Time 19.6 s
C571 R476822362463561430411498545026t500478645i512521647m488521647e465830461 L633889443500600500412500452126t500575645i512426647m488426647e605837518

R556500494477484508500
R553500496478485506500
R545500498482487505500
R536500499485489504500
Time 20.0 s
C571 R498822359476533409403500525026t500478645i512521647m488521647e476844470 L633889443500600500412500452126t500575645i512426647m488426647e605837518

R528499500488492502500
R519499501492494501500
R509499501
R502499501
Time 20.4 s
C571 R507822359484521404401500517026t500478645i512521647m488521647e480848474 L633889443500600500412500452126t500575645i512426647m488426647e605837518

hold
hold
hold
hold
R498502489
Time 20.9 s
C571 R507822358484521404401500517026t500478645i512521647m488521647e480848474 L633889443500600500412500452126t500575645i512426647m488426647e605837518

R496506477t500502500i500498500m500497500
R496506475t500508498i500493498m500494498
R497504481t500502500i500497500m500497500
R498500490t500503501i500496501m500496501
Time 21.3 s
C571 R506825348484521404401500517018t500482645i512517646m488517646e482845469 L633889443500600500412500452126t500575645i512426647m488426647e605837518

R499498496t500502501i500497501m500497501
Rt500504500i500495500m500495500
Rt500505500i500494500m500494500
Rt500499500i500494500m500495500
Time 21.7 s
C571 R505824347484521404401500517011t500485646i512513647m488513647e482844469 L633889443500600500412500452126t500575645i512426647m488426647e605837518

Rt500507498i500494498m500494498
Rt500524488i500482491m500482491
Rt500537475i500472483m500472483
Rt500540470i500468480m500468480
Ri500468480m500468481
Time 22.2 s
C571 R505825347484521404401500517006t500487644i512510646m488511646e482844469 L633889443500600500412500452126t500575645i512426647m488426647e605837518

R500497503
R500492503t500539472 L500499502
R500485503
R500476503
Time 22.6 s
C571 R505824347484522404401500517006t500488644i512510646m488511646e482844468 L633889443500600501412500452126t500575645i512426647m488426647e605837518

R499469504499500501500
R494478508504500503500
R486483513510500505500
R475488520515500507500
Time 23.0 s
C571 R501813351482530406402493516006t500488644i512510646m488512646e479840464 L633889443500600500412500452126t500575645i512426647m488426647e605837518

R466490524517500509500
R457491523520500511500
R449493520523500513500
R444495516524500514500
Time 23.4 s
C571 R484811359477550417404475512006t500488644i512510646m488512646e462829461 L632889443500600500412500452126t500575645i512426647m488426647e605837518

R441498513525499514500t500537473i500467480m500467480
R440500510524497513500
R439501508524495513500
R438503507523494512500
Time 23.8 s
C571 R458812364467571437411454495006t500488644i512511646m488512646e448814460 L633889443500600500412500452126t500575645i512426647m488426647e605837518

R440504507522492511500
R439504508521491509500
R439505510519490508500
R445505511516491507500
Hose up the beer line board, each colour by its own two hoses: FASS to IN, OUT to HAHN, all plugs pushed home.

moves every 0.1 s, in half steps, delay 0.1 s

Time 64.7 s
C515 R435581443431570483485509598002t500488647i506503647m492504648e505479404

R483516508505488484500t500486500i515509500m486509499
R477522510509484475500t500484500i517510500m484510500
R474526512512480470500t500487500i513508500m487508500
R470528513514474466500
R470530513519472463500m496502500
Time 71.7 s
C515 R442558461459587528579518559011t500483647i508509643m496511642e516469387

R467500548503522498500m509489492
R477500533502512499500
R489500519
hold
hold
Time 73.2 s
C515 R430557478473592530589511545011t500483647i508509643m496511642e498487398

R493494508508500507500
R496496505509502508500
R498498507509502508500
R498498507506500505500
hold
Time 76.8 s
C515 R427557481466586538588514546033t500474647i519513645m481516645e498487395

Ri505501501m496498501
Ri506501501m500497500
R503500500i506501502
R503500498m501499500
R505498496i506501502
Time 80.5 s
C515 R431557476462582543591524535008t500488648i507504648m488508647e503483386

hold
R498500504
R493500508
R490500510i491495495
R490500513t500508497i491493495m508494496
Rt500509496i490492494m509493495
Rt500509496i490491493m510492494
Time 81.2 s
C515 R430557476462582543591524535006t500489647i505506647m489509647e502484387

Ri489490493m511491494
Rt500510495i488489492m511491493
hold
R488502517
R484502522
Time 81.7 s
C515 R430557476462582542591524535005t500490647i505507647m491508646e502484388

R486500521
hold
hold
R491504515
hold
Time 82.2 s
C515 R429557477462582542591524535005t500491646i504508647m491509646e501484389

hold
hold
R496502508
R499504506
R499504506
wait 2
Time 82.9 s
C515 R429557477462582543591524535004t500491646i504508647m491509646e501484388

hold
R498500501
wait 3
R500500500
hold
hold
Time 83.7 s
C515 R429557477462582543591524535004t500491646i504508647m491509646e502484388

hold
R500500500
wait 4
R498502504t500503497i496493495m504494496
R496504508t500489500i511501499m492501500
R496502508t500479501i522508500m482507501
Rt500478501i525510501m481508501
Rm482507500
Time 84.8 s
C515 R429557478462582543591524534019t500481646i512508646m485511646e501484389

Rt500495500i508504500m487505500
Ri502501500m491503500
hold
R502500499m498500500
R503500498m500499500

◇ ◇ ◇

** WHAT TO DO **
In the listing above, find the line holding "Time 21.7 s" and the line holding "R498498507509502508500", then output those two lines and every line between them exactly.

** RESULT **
Time 21.7 s
C571 R505824347484521404401500517011t500485646i512513647m488513647e482844469 L633889443500600500412500452126t500575645i512426647m488426647e605837518

Rt500507498i500494498m500494498
Rt500524488i500482491m500482491
Rt500537475i500472483m500472483
Rt500540470i500468480m500468480
Ri500468480m500468481
Time 22.2 s
C571 R505825347484521404401500517006t500487644i512510646m488511646e482844469 L633889443500600500412500452126t500575645i512426647m488426647e605837518

R500497503
R500492503t500539472 L500499502
R500485503
R500476503
Time 22.6 s
C571 R505824347484522404401500517006t500488644i512510646m488511646e482844468 L633889443500600501412500452126t500575645i512426647m488426647e605837518

R499469504499500501500
R494478508504500503500
R486483513510500505500
R475488520515500507500
Time 23.0 s
C571 R501813351482530406402493516006t500488644i512510646m488512646e479840464 L633889443500600500412500452126t500575645i512426647m488426647e605837518

R466490524517500509500
R457491523520500511500
R449493520523500513500
R444495516524500514500
Time 23.4 s
C571 R484811359477550417404475512006t500488644i512510646m488512646e462829461 L632889443500600500412500452126t500575645i512426647m488426647e605837518

R441498513525499514500t500537473i500467480m500467480
R440500510524497513500
R439501508524495513500
R438503507523494512500
Time 23.8 s
C571 R458812364467571437411454495006t500488644i512511646m488512646e448814460 L633889443500600500412500452126t500575645i512426647m488426647e605837518

R440504507522492511500
R439504508521491509500
R439505510519490508500
R445505511516491507500
Hose up the beer line board, each colour by its own two hoses: FASS to IN, OUT to HAHN, all plugs pushed home.

moves every 0.1 s, in half steps, delay 0.1 s

Time 64.7 s
C515 R435581443431570483485509598002t500488647i506503647m492504648e505479404

R483516508505488484500t500486500i515509500m486509499
R477522510509484475500t500484500i517510500m484510500
R474526512512480470500t500487500i513508500m487508500
R470528513514474466500
R470530513519472463500m496502500
Time 71.7 s
C515 R442558461459587528579518559011t500483647i508509643m496511642e516469387

R467500548503522498500m509489492
R477500533502512499500
R489500519
hold
hold
Time 73.2 s
C515 R430557478473592530589511545011t500483647i508509643m496511642e498487398

R493494508508500507500
R496496505509502508500
R498498507509502508500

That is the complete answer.